まあそのあたりが少人数精鋭性、実力主義のプロ野球と違うところでしょう。

このようにして一般の会社では埋もれた人材を発掘することができず、当人たちも才能を埋もれさせたまま一生を過ごすことになるのです、ああもったいない・・。ただでさえ日本は少子化が進みつつありますし、生産性の停滞から30年近くもお給料が増えていません。埋もれた人材の発掘は、日本経済の復活という観点でも他人事ではありません。

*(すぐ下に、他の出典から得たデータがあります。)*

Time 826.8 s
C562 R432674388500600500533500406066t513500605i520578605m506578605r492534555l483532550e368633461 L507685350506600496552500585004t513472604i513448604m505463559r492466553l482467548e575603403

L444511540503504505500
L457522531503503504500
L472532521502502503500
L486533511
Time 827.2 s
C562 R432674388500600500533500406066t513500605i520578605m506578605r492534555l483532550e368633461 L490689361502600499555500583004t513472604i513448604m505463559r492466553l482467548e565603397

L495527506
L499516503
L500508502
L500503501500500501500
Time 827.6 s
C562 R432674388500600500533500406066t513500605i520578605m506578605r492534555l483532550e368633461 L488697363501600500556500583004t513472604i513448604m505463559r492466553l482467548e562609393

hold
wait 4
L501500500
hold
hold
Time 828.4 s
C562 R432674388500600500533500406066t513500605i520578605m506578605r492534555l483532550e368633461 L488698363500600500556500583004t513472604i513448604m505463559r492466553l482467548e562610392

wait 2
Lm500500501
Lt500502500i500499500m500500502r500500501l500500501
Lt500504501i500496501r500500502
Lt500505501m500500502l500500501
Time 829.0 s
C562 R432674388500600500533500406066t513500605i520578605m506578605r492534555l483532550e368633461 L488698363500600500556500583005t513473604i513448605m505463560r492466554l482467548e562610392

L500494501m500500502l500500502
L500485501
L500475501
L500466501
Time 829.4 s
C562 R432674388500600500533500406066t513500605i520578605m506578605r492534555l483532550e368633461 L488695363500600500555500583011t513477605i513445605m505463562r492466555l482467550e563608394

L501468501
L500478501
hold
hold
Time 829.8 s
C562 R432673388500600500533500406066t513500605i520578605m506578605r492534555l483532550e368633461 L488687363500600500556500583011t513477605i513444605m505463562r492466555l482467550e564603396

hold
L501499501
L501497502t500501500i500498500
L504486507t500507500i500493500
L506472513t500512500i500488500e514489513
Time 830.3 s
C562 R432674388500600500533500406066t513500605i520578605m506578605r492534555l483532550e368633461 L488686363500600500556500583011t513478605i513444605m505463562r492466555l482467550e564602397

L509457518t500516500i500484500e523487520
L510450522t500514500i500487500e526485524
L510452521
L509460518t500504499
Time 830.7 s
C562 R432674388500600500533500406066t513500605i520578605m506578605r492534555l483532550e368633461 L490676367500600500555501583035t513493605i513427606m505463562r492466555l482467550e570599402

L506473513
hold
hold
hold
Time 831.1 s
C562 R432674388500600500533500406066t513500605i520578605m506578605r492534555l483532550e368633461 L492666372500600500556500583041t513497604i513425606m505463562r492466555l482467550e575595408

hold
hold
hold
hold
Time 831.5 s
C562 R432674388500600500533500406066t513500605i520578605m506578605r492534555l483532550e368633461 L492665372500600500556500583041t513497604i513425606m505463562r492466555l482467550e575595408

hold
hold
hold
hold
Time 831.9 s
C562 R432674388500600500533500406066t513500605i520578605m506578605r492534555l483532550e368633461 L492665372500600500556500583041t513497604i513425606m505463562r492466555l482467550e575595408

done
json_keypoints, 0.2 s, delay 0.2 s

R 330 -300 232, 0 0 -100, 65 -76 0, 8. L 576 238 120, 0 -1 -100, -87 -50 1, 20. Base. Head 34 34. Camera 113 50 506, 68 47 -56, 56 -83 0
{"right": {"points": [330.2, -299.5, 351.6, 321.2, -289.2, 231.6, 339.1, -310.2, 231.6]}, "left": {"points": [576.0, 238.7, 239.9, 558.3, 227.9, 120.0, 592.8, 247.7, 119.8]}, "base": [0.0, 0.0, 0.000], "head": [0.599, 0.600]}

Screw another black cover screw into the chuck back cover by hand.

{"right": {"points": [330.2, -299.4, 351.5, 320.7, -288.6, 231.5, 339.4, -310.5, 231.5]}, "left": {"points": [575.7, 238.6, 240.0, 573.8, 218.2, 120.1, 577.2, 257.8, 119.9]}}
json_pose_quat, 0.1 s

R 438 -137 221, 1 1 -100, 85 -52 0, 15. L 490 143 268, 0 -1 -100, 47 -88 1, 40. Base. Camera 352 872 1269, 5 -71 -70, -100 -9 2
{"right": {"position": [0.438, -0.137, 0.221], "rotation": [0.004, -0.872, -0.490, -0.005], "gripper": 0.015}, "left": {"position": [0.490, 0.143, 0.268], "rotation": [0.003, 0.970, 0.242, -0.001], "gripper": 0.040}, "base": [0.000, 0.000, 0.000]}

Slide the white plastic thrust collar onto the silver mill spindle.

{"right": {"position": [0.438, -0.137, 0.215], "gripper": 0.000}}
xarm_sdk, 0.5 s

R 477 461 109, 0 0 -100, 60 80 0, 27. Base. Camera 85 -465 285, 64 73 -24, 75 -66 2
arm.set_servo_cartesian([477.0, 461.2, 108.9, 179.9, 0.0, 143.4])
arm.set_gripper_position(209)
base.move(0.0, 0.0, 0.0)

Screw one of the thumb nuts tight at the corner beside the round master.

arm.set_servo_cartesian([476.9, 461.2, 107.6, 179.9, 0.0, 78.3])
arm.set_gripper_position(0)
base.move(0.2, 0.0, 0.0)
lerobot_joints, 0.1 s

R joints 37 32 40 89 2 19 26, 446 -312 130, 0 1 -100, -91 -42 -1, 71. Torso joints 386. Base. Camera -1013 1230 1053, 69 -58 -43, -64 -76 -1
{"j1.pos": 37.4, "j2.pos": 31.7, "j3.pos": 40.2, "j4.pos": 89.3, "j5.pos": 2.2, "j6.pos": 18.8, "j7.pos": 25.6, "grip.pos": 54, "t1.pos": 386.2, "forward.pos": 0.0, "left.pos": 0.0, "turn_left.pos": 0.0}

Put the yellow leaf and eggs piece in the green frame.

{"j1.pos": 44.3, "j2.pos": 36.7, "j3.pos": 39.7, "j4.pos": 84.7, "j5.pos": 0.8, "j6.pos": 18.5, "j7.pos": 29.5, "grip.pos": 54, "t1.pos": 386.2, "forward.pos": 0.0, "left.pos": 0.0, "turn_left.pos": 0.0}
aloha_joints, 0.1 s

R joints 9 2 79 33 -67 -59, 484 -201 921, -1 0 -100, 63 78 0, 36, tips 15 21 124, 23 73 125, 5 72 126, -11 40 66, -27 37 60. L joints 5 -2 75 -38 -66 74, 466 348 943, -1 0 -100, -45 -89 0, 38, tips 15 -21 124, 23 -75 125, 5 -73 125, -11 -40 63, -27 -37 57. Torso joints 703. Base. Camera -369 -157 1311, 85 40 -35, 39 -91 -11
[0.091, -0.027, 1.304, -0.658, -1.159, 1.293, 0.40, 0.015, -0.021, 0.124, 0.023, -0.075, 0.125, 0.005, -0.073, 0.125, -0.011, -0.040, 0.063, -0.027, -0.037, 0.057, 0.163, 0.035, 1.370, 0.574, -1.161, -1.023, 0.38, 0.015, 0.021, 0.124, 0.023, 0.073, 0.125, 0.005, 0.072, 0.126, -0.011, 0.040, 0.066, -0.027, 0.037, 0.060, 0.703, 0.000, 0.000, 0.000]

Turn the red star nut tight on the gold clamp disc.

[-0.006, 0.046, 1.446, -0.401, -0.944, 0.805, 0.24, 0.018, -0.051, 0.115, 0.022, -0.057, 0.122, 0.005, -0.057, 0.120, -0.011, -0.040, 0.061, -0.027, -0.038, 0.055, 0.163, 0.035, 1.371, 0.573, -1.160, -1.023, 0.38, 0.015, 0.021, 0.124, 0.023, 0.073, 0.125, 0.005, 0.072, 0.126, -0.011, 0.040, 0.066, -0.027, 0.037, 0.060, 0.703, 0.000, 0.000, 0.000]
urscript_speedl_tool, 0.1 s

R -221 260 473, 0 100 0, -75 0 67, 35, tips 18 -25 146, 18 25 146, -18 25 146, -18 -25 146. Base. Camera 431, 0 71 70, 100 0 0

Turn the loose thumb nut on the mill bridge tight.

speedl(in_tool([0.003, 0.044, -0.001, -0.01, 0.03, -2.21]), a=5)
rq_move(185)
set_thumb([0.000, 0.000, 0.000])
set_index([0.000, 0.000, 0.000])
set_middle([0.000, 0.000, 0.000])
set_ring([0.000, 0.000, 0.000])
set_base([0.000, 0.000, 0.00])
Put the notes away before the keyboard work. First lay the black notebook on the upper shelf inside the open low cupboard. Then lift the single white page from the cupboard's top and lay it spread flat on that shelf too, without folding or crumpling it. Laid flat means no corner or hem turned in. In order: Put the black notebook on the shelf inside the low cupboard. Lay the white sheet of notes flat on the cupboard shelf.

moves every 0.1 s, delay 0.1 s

話が少し飛躍しますが、社会の変革期には、このような埋もれた人材が集団で頭角を現すことがよくあります、比較的近いところでは戦後の日本です、今まであった制度がリセットされ、その混沌の中から多くの人材が出てきました、松下電器、ソニー、ホンダ、シャープ、トヨタ・・・、その後の会社や日本の成長を支えたのは、この時期に入社した多くの才能だったことは間違いありません。

明治維新も同様だったと思います、新政府を作ったのはせいぜい30歳前後のいわゆる“若造”でした、江戸時代の硬直化した社会では陽が当たらず、生涯を終えるはずだった人たちです。

明治維新から約150年、太平洋戦争から約80年前が経ちました。

埋もれた才能を生かし、経済を再加速するという意味では、今の硬直化した社会制度など維持しようとせず、いっそのことリセットしてしまったほうが、よほど社会全体の幸福が得られるのではないかとすら思えてしまいます。

ちょっと過激でしょうか・・・。